MATARAM
– Target Kota Mataram sebagai kota layak anak terancam gagal. Sebab belum ada upaya serius dari Pemkot Mataram untuk menegakkan aturan kawasan tanpa asap rokok dan penghapusan iklan rokok di Mataram.

”Kemungkinan untuk menjadi kota layak anak akan sangat sulit,” kata Direktur Gagas Foundation Azhar Zaini dalam keterangan persnya, Kemarin (18/7).

Berdasarkan riset yang dilakukan Gagas Foudation. Iklan rokok masih marak menghiasi berbagai sudut kota. Baik berupa billboard besar, neon box, videotron, poster-poster dan spanduk di warung-warung.

Iklan-iklan rokok ini juga banyak dijumpai di wilayah atau jalan-jalan akses menuju sekolah. Gagas menemukan sekitar 80 persen sekolah di Kota Mataram dijejali dengan iklan rokok. Selain itu, iklan rokok juga banyak ditemukan di tempat-tempat rekreasi seperti Pantai Ampenan, Taman Sangkareang dan sebagainya.

Tapi iklan rokok sangat jarang ditemukan di luar kawasan pendidikan. ”Ini membuktikan bahwa anak-anak sekolah dan kaum muda menjadi target utama dari industri rokok dalam memasarkan produknya,” ungkap pria yang akrab disapa Aan ini.
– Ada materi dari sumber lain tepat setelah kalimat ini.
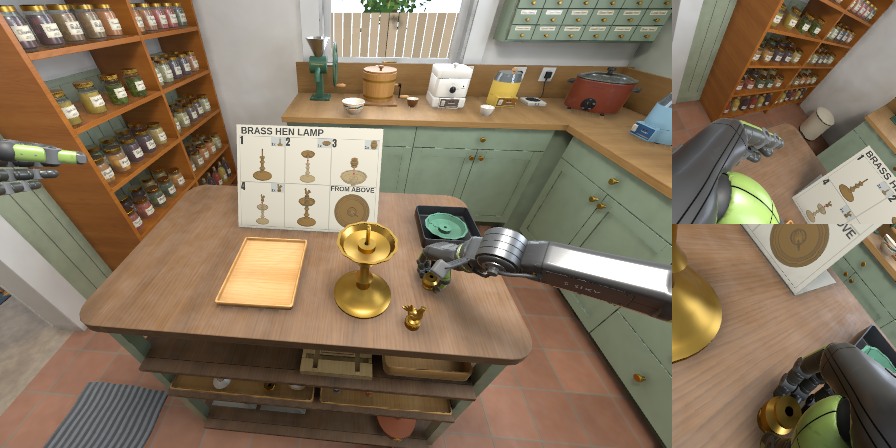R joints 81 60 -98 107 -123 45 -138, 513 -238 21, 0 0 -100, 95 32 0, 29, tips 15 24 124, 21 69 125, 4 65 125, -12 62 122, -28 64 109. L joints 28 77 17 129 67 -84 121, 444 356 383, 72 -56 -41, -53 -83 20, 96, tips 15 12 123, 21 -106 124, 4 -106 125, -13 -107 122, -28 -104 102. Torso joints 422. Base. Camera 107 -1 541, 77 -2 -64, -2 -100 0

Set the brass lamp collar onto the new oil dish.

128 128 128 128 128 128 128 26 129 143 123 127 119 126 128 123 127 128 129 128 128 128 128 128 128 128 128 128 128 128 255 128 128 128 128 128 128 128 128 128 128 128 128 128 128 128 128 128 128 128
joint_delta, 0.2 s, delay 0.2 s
Pemkot Mataram memiliki Perda Nomor 4 Tahun 2013 tentang Kawasan Tanpa Rokok (KTR) tapi tidak maksimal, karena tidak ditindaklanjuti dengan peraturan wali kota. Atas dasar ini, Gagas bersama gerakan pembaharu muda dari 17 kota di Indonesia mendorong Indonesia mengaksesi Konvensi Kerangka Kerja Pengadilan Tembakau (FCTC) melalui kapsul waktu. Ekspedisi Kapsul Waktu FCTC merupakan simbol gerakan 20 pemuda pembaharu dari 17 kota di Indonesia.

Perjalanan kapsul waktu FCTC ini dimulai dari Kota Bogor, Palembang, Jambi, Mentawai, Sawahlunto, Padang, Medan, Makasar dan Mataram merupakan kota ke 9 yang dikunjungi kapsul waktu FCTC, selanjutnya akan menuju Tabanan Bali dan seterusnya.

Momen Hari Anak Nasional (HAN) ini akan dimanfaatkan agar Presiden Jokowi mau menandatangani FCTC yang merupakan kerangka kerja melindungi anak-anak dari bahaya zat aditif tembakau atau asap rokok.

”Dengan demikian dapat memberikan perlindungan bagi anak-anak dan masyarakat pada umumnya,” jelas Aan.

Ia mengakui persoalan anak sangat kompleks, tapi permasalahan rokok ini menjadi sangat mendesak. Sebab Indonesia akan mendapat bonus demografi yang hanya akan berlangsung 10 tahun, antara tahun 2020-2030. Kesempatan ini sangat langka, tapi jika saat itu penduduk usia produktif sakit-sakitan maka dikhawatirkan Indonesia akan gagal menikmati bonus demografi.

”Harapan kita generasi selanjutnya dapat menikmati secara maksimal bonus demografi ini,” harapnya.

Samsul Hadi salah seorang pembaharu muda mengatakan, mereka mempunyai tiga program yakni sosialisasi, aksi dan audiensi. Memberikan sosialisasi kepada sekolah, panti asuhan, dengan harapan informasi itu diteruskan ke yang lain.

”Kami juga bekerjasama dengan Fakultas Kedokteran Universitas Mataram, mencoba memberikan pengertian kepada masyarakat luas,” ujarnya.

Rayasa Puringgar Prasada Putra, pembaru muda lainnya mengatakan, mereka sudah menyiapkan 10 ribu surat anak-anak dari seluruh Indonesia yang akan diberikan kepada Presiden Jokowi pada puncak perayaan Hari Anak Nasional (HAN). Surat untuk presiden ini diinisiasi dari gerakan pembaharu muda dari 17 kota di Indonesia. Surat ini ditulis dengan tangan langsung agar mencerminkan isi hati nurani anak-anak Indonesia.